Hace diez años, la Comisión Asesora para la Calificación de Detenidos, Desaparecidos, Ejecutados Políticos y Víctimas de Prisión Política y Tortura determinó que más de 3 mil personas fueron asesinadas o desaparecidas por el pinochetismo, mientras otras 35 mil sufrieron “algún tipo de violación de derechos humanos de tinte político” entre 1973 y 1990; sin embargo, la propia comisión reconoce que las cifras podrían duplicarse si se consideran aquellos casos en los que se presume una violación, pero no puede comprobarse.

Estos números no reflejan el sufrimiento humano ni el daño duradero que el gobierno militar causó a Chile al convertirlo en campo de pruebas de un salvaje proceso de expoliación de la riqueza, inducción de la desigualdad, desmantelamiento de derechos, privatización de los bienes nacionales y los recursos naturales, y enajenación social. Casi medio siglo después, el pueblo chileno sigue luchando para recuperar lo que la dictadura robó a través de este modelo, exportado al resto del mundo a partir de la década de los 80 y bautizado como neoliberalismo: una democracia real y no sólo formal; los derechos a la educación, la salud, la vivienda, el trabajo y el retiro dignos; la libertad de manifestarse sin sufrir brutales formas de represión y, ante todo, la conciencia de que la sociedad es mucho más que una mera agregación de individuos, cada uno de los cuales persigue sus propios propósitos sin atender las consecuencias de sus actos sobre el resto de sus conciudadanos.

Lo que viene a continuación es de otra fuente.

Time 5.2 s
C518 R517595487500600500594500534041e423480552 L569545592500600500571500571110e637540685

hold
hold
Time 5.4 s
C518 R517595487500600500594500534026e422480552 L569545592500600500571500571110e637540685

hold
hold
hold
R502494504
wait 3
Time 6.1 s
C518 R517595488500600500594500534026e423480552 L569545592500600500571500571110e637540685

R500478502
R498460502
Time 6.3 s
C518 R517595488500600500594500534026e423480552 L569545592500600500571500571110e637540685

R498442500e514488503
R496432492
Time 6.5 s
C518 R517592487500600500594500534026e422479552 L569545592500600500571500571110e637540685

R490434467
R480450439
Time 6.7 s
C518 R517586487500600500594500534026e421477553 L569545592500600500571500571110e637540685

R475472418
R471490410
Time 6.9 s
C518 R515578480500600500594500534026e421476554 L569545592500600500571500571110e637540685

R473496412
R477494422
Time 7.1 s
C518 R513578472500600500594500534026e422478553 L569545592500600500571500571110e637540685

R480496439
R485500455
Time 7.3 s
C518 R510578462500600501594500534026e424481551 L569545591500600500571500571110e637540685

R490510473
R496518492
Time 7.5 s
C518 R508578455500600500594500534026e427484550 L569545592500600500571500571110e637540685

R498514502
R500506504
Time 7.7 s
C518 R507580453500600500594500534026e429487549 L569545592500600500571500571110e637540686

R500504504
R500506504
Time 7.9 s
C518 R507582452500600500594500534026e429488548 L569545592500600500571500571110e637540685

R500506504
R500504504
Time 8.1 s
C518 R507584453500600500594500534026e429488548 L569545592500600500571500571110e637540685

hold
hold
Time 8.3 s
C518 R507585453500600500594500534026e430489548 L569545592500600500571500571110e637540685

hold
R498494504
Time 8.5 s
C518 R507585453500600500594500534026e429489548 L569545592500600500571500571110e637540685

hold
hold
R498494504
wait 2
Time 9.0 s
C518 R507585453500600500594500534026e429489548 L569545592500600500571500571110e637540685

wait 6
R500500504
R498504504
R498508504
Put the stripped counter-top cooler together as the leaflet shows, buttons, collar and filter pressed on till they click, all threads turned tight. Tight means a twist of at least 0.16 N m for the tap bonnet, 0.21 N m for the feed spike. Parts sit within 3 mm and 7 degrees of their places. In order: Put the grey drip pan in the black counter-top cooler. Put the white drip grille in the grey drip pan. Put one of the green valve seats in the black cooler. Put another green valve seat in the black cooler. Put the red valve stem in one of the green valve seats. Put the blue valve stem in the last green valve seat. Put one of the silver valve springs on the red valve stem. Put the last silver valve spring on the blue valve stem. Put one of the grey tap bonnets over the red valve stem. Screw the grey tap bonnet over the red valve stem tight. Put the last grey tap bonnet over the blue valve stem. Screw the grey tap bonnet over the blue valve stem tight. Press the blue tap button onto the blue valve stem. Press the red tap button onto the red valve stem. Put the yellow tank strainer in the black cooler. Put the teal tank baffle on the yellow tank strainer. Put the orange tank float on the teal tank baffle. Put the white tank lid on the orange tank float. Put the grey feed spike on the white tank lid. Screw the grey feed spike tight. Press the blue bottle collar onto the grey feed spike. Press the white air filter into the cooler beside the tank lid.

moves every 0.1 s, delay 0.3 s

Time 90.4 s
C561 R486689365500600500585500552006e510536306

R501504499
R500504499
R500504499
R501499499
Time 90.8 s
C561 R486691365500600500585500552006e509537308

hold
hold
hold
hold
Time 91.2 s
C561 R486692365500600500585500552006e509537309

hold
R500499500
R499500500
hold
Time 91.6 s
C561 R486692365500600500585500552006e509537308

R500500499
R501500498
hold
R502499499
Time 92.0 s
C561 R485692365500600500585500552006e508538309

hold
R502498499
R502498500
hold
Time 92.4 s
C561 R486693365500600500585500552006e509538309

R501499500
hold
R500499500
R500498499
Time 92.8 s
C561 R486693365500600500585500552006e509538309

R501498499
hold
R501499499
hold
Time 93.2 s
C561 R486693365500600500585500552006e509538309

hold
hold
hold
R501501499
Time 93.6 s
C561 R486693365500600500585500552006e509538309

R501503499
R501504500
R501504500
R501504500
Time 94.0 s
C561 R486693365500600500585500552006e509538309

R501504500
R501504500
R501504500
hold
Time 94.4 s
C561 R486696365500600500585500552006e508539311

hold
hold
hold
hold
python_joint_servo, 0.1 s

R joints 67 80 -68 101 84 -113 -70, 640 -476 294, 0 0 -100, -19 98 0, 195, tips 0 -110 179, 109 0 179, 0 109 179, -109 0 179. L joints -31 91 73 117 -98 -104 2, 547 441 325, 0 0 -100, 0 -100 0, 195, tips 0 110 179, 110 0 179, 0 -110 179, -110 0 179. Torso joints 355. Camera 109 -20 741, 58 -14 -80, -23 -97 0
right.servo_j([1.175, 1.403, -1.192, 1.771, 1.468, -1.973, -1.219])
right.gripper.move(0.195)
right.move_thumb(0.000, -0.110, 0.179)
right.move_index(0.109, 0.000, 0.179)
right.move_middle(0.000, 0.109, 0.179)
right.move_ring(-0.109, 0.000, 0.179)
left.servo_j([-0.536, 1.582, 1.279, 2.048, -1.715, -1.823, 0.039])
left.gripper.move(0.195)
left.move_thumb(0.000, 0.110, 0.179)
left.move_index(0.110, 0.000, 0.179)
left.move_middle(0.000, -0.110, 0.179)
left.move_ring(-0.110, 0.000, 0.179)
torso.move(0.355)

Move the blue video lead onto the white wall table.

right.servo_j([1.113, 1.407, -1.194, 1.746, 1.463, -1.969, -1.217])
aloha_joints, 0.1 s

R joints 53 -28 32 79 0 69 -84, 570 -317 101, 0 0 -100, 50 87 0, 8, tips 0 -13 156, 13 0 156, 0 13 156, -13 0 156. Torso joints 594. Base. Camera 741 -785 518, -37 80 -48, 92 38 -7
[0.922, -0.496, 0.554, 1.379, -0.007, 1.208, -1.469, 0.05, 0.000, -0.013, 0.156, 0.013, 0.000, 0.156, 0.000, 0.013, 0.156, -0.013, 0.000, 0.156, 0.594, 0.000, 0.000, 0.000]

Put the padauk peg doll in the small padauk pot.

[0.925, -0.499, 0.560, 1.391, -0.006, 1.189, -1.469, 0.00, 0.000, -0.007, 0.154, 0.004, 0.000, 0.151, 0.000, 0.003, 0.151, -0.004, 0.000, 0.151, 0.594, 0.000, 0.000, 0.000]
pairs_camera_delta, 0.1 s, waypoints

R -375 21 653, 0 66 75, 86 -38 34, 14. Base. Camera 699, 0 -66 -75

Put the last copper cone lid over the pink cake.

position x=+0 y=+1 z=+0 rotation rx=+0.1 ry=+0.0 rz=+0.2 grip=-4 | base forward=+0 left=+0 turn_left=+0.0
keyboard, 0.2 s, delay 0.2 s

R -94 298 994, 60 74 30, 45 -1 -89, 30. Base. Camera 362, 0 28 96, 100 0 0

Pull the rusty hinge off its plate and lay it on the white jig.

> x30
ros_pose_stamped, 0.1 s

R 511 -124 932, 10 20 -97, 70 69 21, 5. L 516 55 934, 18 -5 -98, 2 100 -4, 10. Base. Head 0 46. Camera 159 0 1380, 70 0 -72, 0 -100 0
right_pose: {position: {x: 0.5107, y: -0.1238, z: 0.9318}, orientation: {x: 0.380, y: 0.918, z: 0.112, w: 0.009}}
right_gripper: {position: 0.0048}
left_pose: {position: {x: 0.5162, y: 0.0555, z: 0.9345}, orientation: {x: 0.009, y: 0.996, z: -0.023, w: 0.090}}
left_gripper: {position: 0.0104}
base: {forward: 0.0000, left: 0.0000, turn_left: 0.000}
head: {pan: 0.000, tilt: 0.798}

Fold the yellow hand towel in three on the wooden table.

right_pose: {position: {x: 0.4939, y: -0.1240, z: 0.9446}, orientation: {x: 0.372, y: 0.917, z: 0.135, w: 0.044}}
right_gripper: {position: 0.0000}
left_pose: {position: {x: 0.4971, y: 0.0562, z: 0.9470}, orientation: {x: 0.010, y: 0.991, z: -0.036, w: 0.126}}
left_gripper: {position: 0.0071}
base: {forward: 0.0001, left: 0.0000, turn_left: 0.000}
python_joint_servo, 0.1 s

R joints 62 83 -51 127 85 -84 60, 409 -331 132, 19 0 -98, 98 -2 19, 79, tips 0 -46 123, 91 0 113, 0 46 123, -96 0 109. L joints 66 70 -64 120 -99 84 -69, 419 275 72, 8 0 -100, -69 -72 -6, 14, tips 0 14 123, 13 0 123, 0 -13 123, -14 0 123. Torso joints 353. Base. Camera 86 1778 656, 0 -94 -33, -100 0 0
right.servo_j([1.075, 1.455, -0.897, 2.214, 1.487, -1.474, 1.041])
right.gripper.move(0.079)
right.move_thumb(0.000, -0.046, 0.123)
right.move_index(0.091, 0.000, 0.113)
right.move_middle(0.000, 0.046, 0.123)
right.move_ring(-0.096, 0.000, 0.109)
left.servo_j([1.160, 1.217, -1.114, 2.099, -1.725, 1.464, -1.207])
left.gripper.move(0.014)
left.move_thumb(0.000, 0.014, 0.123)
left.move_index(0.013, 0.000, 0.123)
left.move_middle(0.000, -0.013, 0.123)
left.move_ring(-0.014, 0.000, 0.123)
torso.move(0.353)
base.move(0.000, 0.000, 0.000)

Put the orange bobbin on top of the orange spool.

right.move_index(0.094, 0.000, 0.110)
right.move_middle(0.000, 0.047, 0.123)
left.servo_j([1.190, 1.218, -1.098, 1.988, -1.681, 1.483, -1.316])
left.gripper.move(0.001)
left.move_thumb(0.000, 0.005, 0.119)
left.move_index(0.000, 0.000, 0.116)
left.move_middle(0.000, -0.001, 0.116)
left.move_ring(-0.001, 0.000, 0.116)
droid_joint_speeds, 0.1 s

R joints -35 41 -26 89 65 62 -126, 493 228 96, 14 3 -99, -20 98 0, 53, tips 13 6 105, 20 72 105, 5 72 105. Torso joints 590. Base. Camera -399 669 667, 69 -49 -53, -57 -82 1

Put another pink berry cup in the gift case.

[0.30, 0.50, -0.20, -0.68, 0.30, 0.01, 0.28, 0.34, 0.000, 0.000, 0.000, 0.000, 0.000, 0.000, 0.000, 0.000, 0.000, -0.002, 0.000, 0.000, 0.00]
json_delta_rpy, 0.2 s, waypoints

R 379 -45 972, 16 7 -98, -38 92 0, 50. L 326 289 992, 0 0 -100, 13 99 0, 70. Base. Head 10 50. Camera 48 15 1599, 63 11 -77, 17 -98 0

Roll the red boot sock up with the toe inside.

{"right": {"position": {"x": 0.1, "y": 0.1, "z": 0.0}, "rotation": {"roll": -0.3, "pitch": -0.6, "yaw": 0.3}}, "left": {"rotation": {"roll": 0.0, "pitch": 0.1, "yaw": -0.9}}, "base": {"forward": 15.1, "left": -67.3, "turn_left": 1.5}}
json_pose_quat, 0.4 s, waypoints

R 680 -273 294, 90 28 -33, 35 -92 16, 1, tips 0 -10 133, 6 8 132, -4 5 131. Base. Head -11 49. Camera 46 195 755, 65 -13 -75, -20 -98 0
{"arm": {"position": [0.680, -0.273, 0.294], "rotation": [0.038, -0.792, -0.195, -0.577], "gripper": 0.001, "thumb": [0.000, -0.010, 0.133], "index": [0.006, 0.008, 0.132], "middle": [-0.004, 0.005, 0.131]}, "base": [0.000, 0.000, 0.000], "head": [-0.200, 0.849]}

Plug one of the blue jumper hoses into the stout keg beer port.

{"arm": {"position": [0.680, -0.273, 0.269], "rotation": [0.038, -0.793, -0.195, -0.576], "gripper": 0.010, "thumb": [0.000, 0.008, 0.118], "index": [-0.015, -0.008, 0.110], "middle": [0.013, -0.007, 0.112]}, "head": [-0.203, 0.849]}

Justamente, las protestas masivas que se han sucedido periódicamente en los recientes lustros, y que cristalizaron en el estallido social del 18 de octubre de 2019, representan los tanteos de una sociedad atomizada para rearticular su sentido colectivo, con el fin de encauzar los malestares inconexos y difusos en una sola voz contra las causas profundas de los grandes problemas chilenos: los sistemas político y económico impuestos por la dictadura y petrificados mediante una Constitución que los gobernantes posteriores no han querido o no han podido remplazar. En esta búsqueda, los chilenos han debido sobreponerse a una estrategia central del neoliberalismo para vencer la resistencia a sus políticas de saqueo y precarización: la despolitización de la sociedad, para la cual se demonizó, trivializó y tecnocratizó la actividad política, a fin de volverla algo que es visto simultáneamente como malo, inútil y demasiado complejo para las mayorías.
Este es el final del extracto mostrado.